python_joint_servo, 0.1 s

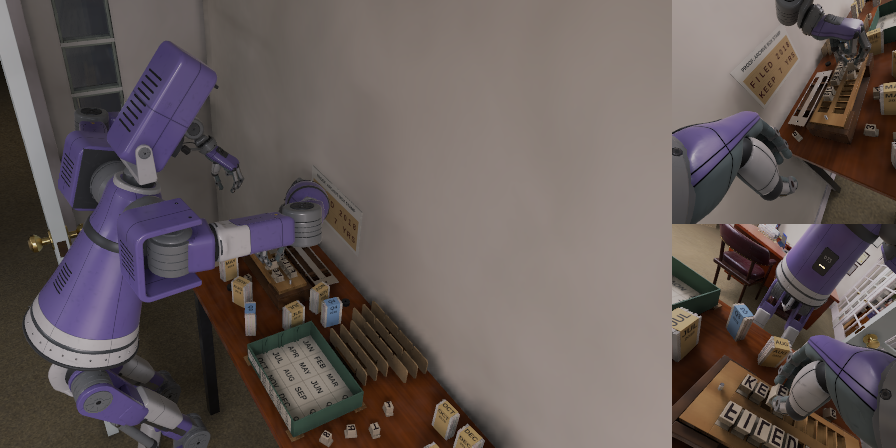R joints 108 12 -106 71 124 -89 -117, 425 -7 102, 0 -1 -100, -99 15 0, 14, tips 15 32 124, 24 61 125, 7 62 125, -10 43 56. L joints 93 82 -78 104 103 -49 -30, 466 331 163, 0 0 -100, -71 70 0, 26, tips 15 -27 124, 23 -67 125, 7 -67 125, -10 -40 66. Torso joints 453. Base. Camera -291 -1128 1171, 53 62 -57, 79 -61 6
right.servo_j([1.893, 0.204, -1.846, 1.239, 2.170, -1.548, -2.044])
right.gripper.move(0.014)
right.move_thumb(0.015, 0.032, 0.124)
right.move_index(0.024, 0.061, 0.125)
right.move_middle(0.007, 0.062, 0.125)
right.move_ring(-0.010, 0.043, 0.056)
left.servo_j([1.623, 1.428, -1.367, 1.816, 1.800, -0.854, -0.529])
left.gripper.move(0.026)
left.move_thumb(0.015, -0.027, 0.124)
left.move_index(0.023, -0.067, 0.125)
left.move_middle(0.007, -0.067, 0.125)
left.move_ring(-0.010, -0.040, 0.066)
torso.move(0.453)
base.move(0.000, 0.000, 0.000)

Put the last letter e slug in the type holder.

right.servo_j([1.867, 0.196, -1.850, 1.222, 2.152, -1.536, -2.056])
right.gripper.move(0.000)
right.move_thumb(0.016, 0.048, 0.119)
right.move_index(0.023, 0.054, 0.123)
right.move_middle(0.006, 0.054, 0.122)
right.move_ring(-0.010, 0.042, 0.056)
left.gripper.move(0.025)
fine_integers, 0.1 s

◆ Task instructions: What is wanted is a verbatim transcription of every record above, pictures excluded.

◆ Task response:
python_joint_servo, 0.1 s

R joints 108 12 -106 71 124 -89 -117, 425 -7 102, 0 -1 -100, -99 15 0, 14, tips 15 32 124, 24 61 125, 7 62 125, -10 43 56. L joints 93 82 -78 104 103 -49 -30, 466 331 163, 0 0 -100, -71 70 0, 26, tips 15 -27 124, 23 -67 125, 7 -67 125, -10 -40 66. Torso joints 453. Base. Camera -291 -1128 1171, 53 62 -57, 79 -61 6
right.servo_j([1.893, 0.204, -1.846, 1.239, 2.170, -1.548, -2.044])
right.gripper.move(0.014)
right.move_thumb(0.015, 0.032, 0.124)
right.move_index(0.024, 0.061, 0.125)
right.move_middle(0.007, 0.062, 0.125)
right.move_ring(-0.010, 0.043, 0.056)
left.servo_j([1.623, 1.428, -1.367, 1.816, 1.800, -0.854, -0.529])
left.gripper.move(0.026)
left.move_thumb(0.015, -0.027, 0.124)
left.move_index(0.023, -0.067, 0.125)
left.move_middle(0.007, -0.067, 0.125)
left.move_ring(-0.010, -0.040, 0.066)
torso.move(0.453)
base.move(0.000, 0.000, 0.000)

Put the last letter e slug in the type holder.

right.servo_j([1.867, 0.196, -1.850, 1.222, 2.152, -1.536, -2.056])
right.gripper.move(0.000)
right.move_thumb(0.016, 0.048, 0.119)
right.move_index(0.023, 0.054, 0.123)
right.move_middle(0.006, 0.054, 0.122)
right.move_ring(-0.010, 0.042, 0.056)
left.gripper.move(0.025)
fine_integers, 0.1 s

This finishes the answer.